Более весомый вызов Ибн Сине бросил Рейхан Мухаммед ибн Ахмед аль-Бируни. Он был на 11 лет старше Ибн Сины и являлся единственным человеком в Центральной Азии, на мусульманских землях, равным Ибн Сине по интеллекту. Оба были молоды, обоих возносили до небес, и оба считали себя знатоками всех наук.

Бируни недавно переехал в Гургандж, новую столицу Хорезма, в 400 километрах к северо-западу от Бухары. Он слышал о талантливом молодом ученом из Бухары от ан-Натили, который теперь жил в Гургандже. Бируни также поддерживал связь с Абуль-Фараджем, который резко отзывался об Ибн Сине. Естественно, Бируни хотел проверить знания своего юного соперника. Он сделал это, отправив первые 18 вопросов. Эти вопросы, ответы Ибн Сины на них и возражения Бируни на них, его следующий список вопросов, окончательные ответы и опровержения Ибн Сины заводят нас в глубину научной жизни Центральной Азии103. Мы упоминали об этой переписке в первой главе, а здесь рассмотрим ее более подробно.

Не существует переписки, подобной той, что была у Бируни и Ибн Сины. Длившаяся в течение двух лет (998–999 годы), она раскрывает нам двух молодых титанов мысли, схлестнувшихся в споре об основных вопросах философии и науки104. Эта переписка также свидетельствует о насыщенности научной жизни в Бухаре и Центральной Азии в последние дни правления Саманидов. Возможно, это была часть исламской традиции резкого обмена мнениями, но это точно один из первых и одновременно наиболее выдающихся из примеров105. Переписка включала более пятидесяти вопросов и ответов на разные темы, но мы ограничимся лишь некоторыми из них, наиболее важными.

Бируни сделал первый выстрел простыми вопросами о «Физике» Аристотеля и о его недавно переведенном космологическом трактате «О небе». Бируни задавал вопросы по Аристотелю пункт за пунктом, заставляя Ибн Сину либо защитить своего учителя, либо отказаться от него. По большинству пунктов Ибн Сина оставался верным Аристотелю. Он защищал греческого мыслителя в том, что небесные тела не имеют ни массы, ни веса и что лишь на Земле есть гравитация.
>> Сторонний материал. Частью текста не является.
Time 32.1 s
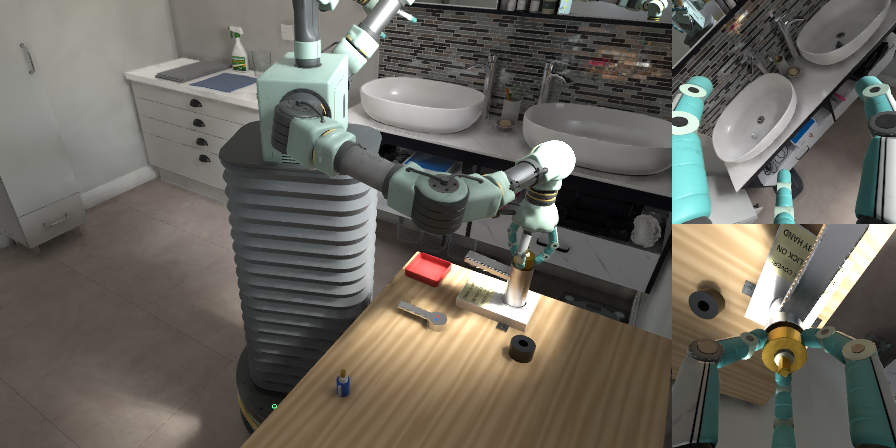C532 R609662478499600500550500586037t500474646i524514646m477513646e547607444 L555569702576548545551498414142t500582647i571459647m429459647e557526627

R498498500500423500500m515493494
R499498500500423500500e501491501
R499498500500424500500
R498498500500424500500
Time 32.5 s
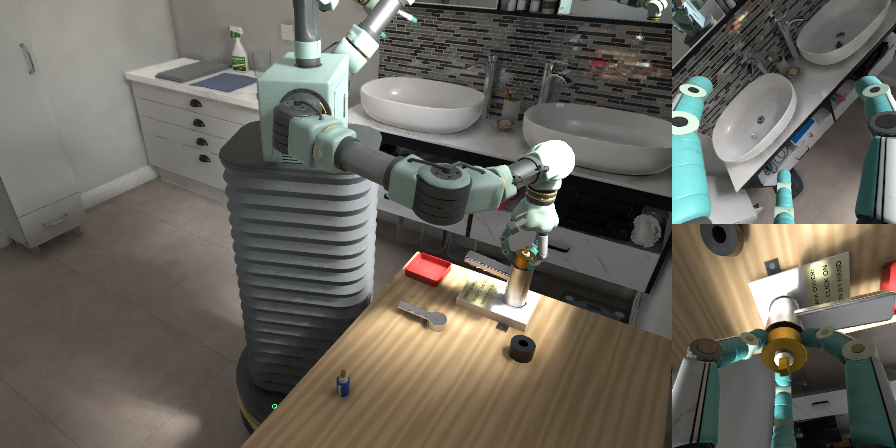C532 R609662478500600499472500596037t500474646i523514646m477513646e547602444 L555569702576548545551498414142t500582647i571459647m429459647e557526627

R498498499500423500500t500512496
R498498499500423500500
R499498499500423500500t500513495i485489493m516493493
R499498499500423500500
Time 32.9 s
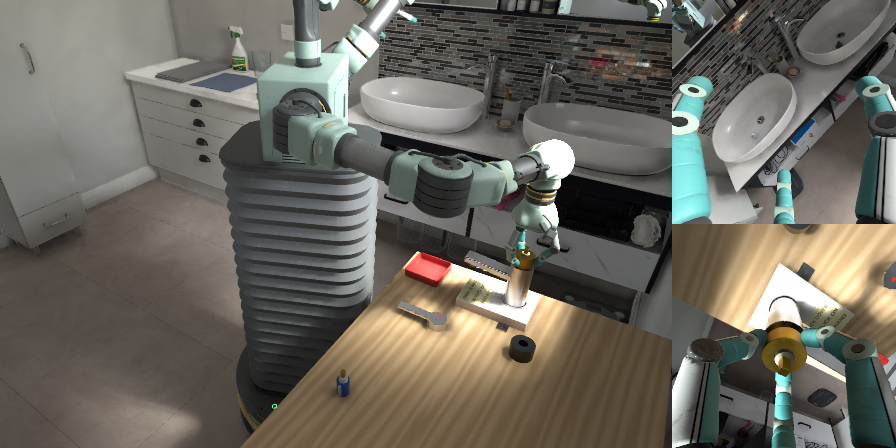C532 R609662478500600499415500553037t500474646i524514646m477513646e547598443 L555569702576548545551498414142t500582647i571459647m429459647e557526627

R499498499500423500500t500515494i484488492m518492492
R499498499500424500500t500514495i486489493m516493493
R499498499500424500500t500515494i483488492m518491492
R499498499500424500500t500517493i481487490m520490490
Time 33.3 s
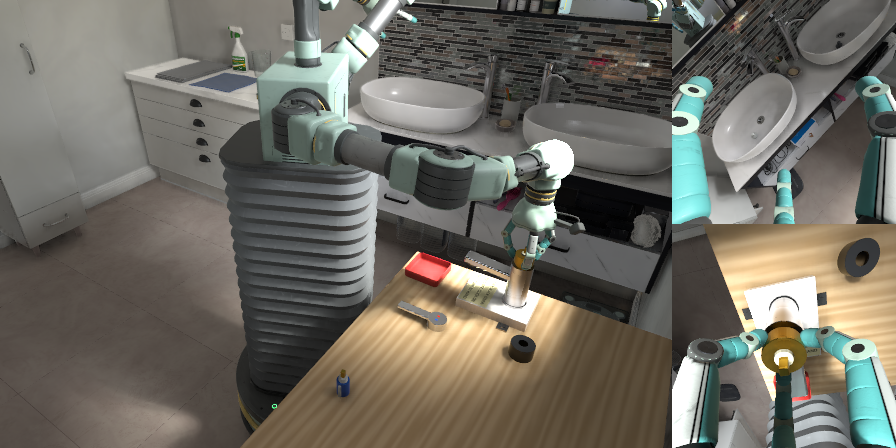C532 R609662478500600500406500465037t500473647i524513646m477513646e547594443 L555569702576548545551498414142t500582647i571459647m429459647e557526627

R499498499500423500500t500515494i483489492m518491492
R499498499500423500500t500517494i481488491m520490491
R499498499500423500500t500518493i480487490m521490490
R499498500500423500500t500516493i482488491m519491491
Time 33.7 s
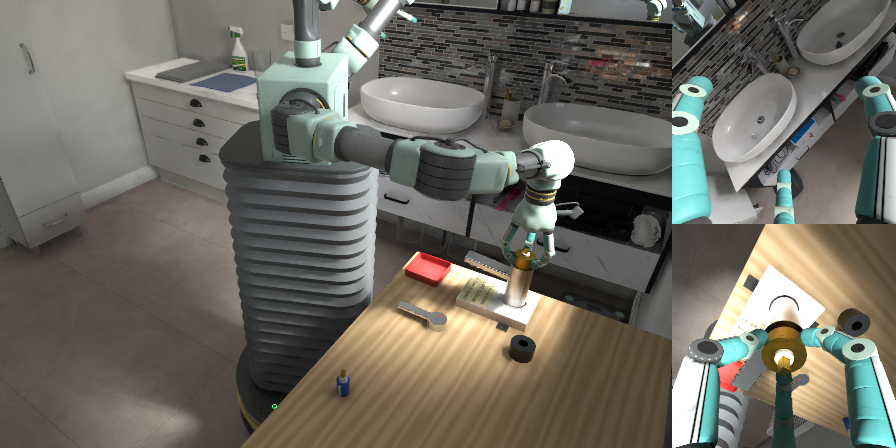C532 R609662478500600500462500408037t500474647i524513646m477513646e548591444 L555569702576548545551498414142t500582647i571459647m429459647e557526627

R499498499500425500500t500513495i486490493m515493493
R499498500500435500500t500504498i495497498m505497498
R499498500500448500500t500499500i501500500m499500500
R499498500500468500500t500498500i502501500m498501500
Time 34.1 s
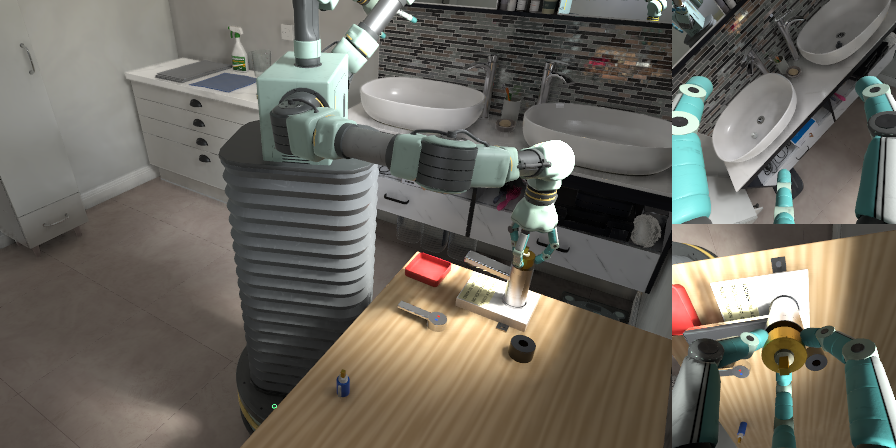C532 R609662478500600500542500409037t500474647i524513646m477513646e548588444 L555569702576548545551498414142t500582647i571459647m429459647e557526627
Бируни думал иначе. Вселенная Ибн Сины была статичной, а Бируни своим утверждением, что «все вещи стремятся к центру», открыл дорогу для более динамичной Вселенной, приводимой в движение взаимодействующими силами гравитации. В этом споре они вскоре сфокусировались на том, что оба считали аномалией, а именно — если температура все время растет, то что будет, когда жар от Солнца достигнет Земли?

Ибн Сина сделал акцент на высказывание Бируни о том, будто вакуум может существовать в природе. Опираясь на аргумент о «наглядном доказательстве», Бируни утверждал, что такое возможно, в то время как Ибн Сина, чей более логический и метафизический ум не мог принять понятия вакуума, протестовал. На более поздней стадии этих споров Бируни спросил — если из-за тепла вещи расширяются, а из-за холода сжимаются, почему запечатанная бутылка с водой трескается, когда ее нагревают или охлаждают? На этот раз Ибн Сина предложил сомнительный аргумент: замерзшая вода на самом деле сжимается, но «невозможность» вакуума приводит к тому, что бутылка трескается. В дополнение он заявил, что вода может быть помещена в бутылку, когда из нее выкачан воздух, только потому, что вакуум невозможен.

Бируни также спрашивал Ибн Сину: все ли движения небесных тел должны быть линейными или круговыми, как говорил Аристотель, или возможно также эллиптическое движение. По этому и другим пунктам Бируни выступает как новатор, оспаривая возможность Ибн Сины прибегнуть к философии и авторитету древних ученых. Без малейшей деликатности он заявил, что такие философы, как Аристотель и Ибн Сина, не имеют права заниматься проблемами, которые могут быть решены лишь математиками-астрономами — такими, как он. Рассматривая возможность эллиптического движения во Вселенной и эллиптических орбит, Бируни создал предпосылки к их изучению, эти вопросы продолжил изучать Иоганн Кеплер (1571–1630) в XVII веке. Ибн Сина, наоборот, в этом вопросе сыграл роль средневекового схоласта, оставшегося верным авторитету своего древнего учителя.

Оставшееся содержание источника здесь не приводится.